Core Architecture Principles¶
- Docker Images as Tool Foundation: Every tool in Kubiya is backed by a Docker image
- Infrastructure Independence: Run your tools on any infrastructure that supports Docker (local, Kubernetes, cloud)
- Declarative Tool Definition: Define inputs, outputs, and Docker configuration in a simple, declarative way
- Seamless Workflow Integration: Combine Docker-based tools into powerful workflows
Creating Tools with Docker Images¶
The heart of Kubiya's architecture is the ability to use any Docker image as a foundation for your tools. Here's a real example:
from kubiya_sdk import tool
@tool(image="python:3.12-slim")
def process_text(text: str) -> str:
"""Process text using a Python-based tool"""
return text.upper()
In this simple example, the tool uses the python:3.12-slim Docker image. Kubiya handles:
- Pulling the image if needed
- Creating a container with the right environment
- Executing your code within the container
- Passing input/output between your workflow and the container
Pre-Configured Image Profiles¶
Kubiya provides ready-to-use image profiles for common use cases:
from kubiya_sdk import tool, Image
# Data science tools using specialized packages
@tool(image=Image.Python.DATA_SCIENCE)
def analyze_data(data: str) -> dict:
"""Analyze data using pandas, numpy, sklearn"""
import pandas as pd
import numpy as np
from sklearn.cluster import KMeans
# Data analysis code here...
return {"result": "analysis complete"}
# Web tools for API integration
@tool(image=Image.Python.WEB)
def fetch_data(url: str) -> dict:
"""Fetch data from a web API"""
import requests
response = requests.get(url)
return response.json()
# AWS tools for cloud operations
@tool(image=Image.Python.AWS)
def list_s3_buckets() -> list:
"""List all S3 buckets"""
import boto3
s3 = boto3.client('s3')
response = s3.list_buckets()
return [bucket['Name'] for bucket in response['Buckets']]
Each profile automatically includes the necessary packages without you having to specify them manually.
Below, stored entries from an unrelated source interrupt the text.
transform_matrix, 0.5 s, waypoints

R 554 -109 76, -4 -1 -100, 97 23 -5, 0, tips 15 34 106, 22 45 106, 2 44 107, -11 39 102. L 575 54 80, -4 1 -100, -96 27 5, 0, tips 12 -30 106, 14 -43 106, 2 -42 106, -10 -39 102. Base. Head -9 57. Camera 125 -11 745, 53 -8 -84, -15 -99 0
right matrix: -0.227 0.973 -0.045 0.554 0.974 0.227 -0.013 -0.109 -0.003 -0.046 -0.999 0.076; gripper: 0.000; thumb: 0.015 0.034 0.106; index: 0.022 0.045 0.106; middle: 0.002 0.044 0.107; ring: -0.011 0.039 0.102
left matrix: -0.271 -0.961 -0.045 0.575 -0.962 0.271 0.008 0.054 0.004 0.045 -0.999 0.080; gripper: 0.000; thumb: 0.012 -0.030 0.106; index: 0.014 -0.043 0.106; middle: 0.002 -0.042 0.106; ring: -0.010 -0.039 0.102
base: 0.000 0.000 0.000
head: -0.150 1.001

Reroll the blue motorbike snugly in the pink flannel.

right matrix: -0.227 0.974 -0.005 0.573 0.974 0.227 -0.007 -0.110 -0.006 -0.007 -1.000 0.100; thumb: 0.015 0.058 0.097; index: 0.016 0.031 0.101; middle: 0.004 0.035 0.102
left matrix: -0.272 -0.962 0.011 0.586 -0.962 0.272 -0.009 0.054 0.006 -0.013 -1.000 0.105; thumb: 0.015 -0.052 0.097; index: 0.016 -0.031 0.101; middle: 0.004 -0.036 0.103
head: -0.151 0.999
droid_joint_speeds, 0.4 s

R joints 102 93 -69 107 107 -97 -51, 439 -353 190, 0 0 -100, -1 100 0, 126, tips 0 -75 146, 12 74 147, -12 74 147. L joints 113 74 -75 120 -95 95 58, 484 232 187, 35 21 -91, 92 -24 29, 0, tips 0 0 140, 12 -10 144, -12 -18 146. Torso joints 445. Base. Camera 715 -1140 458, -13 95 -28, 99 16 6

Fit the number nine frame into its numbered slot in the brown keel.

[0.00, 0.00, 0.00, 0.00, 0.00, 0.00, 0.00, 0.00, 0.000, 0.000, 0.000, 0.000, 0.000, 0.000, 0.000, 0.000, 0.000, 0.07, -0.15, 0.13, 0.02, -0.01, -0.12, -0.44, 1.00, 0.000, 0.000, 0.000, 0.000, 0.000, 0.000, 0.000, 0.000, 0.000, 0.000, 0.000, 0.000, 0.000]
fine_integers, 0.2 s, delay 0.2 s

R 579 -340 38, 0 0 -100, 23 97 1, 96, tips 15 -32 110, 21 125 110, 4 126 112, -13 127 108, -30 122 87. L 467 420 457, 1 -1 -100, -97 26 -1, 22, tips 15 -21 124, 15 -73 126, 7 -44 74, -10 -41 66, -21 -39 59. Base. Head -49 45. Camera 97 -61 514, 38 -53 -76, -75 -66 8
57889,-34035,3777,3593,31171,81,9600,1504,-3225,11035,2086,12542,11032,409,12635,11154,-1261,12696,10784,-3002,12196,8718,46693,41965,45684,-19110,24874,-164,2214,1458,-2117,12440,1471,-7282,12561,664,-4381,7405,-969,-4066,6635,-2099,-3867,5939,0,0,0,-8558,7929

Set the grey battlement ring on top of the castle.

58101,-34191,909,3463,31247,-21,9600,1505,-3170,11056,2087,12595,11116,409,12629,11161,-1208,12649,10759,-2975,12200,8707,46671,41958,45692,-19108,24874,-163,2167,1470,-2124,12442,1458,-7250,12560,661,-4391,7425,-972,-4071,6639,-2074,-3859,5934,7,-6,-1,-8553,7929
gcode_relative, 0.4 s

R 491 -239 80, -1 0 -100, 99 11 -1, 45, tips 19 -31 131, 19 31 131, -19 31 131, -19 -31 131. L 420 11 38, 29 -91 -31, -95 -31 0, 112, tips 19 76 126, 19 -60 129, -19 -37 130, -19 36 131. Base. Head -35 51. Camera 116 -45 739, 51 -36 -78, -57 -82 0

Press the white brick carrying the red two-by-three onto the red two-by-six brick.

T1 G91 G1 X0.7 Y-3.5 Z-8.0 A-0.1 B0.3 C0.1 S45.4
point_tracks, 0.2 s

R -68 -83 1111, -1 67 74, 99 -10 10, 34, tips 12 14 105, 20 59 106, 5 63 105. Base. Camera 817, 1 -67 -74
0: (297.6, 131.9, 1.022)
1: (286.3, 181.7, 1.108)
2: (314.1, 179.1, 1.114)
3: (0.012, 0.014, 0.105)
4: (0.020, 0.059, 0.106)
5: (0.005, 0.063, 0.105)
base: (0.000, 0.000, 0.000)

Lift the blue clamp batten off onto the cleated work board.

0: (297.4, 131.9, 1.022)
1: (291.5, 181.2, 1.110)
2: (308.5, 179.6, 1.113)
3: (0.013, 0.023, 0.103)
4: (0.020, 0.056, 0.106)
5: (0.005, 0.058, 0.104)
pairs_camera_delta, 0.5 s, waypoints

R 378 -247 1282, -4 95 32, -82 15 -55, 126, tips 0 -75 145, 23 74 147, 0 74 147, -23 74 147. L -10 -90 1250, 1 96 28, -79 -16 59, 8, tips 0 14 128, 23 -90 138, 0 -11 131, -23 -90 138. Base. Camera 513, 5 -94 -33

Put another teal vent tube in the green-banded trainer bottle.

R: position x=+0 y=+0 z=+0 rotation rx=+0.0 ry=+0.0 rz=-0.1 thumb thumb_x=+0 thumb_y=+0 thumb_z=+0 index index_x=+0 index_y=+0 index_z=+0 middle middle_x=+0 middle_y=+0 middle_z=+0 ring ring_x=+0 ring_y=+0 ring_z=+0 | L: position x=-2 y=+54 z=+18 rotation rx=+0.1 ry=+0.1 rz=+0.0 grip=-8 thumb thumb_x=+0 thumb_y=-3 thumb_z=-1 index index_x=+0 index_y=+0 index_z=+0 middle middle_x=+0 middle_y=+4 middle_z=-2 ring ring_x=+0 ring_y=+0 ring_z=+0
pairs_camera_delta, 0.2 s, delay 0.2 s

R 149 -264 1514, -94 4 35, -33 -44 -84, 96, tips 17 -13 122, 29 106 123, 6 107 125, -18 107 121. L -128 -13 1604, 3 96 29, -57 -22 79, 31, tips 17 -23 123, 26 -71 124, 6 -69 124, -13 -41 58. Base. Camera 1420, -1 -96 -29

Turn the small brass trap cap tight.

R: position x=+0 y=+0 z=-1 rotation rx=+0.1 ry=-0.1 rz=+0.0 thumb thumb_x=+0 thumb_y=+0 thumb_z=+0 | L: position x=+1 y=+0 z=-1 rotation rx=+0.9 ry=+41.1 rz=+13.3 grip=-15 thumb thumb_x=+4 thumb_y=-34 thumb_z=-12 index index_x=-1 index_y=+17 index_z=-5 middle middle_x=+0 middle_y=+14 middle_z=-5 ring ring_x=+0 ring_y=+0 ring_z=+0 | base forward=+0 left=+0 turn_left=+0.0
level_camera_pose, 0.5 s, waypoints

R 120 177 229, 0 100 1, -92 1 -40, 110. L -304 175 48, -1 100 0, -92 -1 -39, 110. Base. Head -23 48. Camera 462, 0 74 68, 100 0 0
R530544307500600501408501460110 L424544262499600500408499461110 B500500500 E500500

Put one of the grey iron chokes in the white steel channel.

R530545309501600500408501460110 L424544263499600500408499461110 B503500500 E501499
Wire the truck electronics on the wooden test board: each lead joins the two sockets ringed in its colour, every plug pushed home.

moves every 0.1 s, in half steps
Custom Docker Image Configuration¶
You can create custom Docker configurations to meet specific needs:
from kubiya_sdk import tool, Image
# Create a custom image profile
custom_profile = Image.Custom.create(
image="python:3.11-slim",
requirements=["requests", "beautifulsoup4", "lxml"]
)
@tool(image=custom_profile)
def scrape_website(url: str) -> dict:
"""Scrape content from a website"""
import requests
from bs4 import BeautifulSoup
response = requests.get(url)
soup = BeautifulSoup(response.text, 'lxml')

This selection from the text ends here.